According to a new report by the nonprofit, nonpartisan organization Every Child Matters Education Fund (ECMEF), where in the United States a child is born and raised can determine his chances of living to adulthood, as well as his quality of life throughout childhood. The report, called “Geography Matters: Child Well-Being in the States,” compared all 50 states based on several well-being standards, including lack of access to prenatal care, premature deaths, malnutrition, poverty, child abuse, teen birth and teen incarceration.
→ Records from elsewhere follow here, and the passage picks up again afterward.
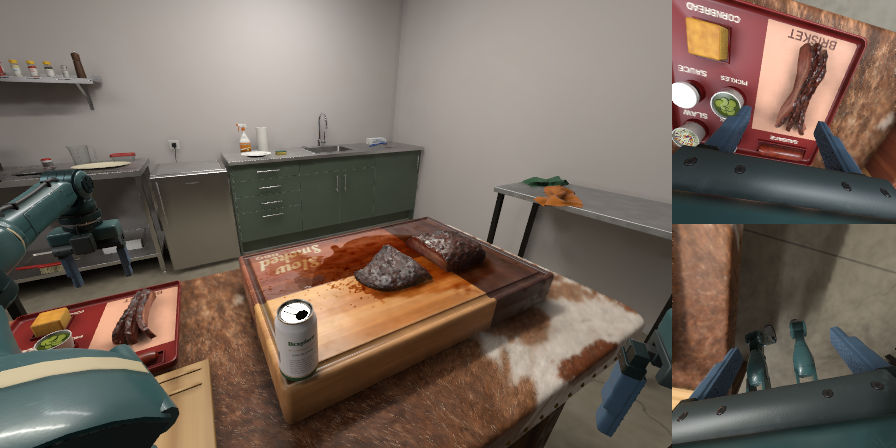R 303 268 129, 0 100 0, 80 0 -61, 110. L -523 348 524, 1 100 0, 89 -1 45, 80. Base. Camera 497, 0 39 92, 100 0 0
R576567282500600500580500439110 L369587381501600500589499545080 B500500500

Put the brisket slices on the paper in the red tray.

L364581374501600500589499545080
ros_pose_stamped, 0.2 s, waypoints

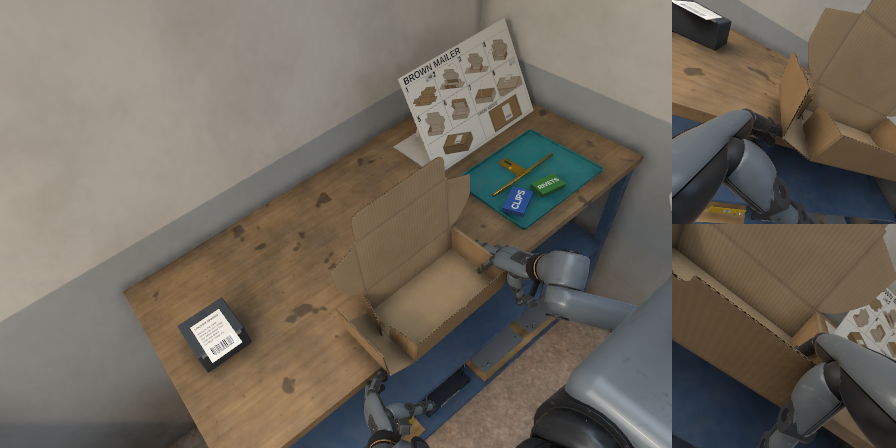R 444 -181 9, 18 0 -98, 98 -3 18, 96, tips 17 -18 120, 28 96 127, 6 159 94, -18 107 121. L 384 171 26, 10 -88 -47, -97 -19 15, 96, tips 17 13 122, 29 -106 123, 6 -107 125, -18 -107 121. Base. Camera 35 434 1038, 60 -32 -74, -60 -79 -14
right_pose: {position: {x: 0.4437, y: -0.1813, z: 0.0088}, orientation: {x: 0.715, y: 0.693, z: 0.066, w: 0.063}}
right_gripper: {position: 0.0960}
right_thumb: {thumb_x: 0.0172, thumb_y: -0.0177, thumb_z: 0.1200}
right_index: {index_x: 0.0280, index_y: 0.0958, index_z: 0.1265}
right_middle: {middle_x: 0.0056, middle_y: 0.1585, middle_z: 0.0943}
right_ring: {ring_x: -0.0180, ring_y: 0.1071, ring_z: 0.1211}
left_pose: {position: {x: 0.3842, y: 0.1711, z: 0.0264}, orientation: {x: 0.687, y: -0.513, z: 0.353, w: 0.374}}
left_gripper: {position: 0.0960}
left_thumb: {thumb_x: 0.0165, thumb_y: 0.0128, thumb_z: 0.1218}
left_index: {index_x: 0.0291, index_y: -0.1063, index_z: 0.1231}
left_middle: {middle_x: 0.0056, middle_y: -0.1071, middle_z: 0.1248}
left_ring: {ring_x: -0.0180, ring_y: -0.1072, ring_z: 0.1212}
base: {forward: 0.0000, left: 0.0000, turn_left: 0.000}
The report revealed stark disparities between the bottom states, which include Louisiana (50); Mississippi (49); New Mexico (48); Oklahoma (47); Texas (46); and South Carolina (45), and the top states, which include Vermont (1); Massachusetts (2); Connecticut (3); Rhode Island (4); and New Hampshire (5). Youths in the bottom states are:
- Up to three times more likely to die before adulthood
- Five times more likely to be uninsured
- More than twice as likely to receive inadequate prenatal care
- Eight times more likely to be incarcerated
- More than twice as likely to live in poverty
- Almost seven times as likely to die from abuse and neglect
- Twice as likely to become pregnant in the teen years
How the nation arrived at this point is a complex issue, but what it mostly boils down to is access to services, says Michael Petit, the author of the report and founder of ECMEF. “The differences between states speak to a wide variety in supports and interventions,” he says.
And it's the delivery of those services that makes this such a politically heated issue. It's no coincidence that the states offering fewer services have a much higher population of minority children, according to T. Berry Brazelton, Ph.D., founder of Brazelton Touchpoints Center and clinical professor of pediatrics emeritus at Harvard Medical School. “Minorities and the poor are considered throw aways,” he says, arguing that our society tends to “pay attention to what's going on in the middle class.”
The depth and breadth of services offered has to do with the political culture that exists in the state, too. “The bottom states generally have a narrower view of the role of government in addressing social issues,” the report states, asking, “Are states unable to invest in children because they are too poor? Or are they poor because they fail to invest?” But, it's not just the states' fault, the report suggests: the disparities are also brought on by weak federal policies and declining federal investments in this area.
Petit acknowledges that some families do not reach out to, or are simply unaware of, the services provided to them. Case in point: every single child in the state of Vermont is insured, and that goes side by side with data that suggests Vermonters are much more likely to take advantage of Medicaid.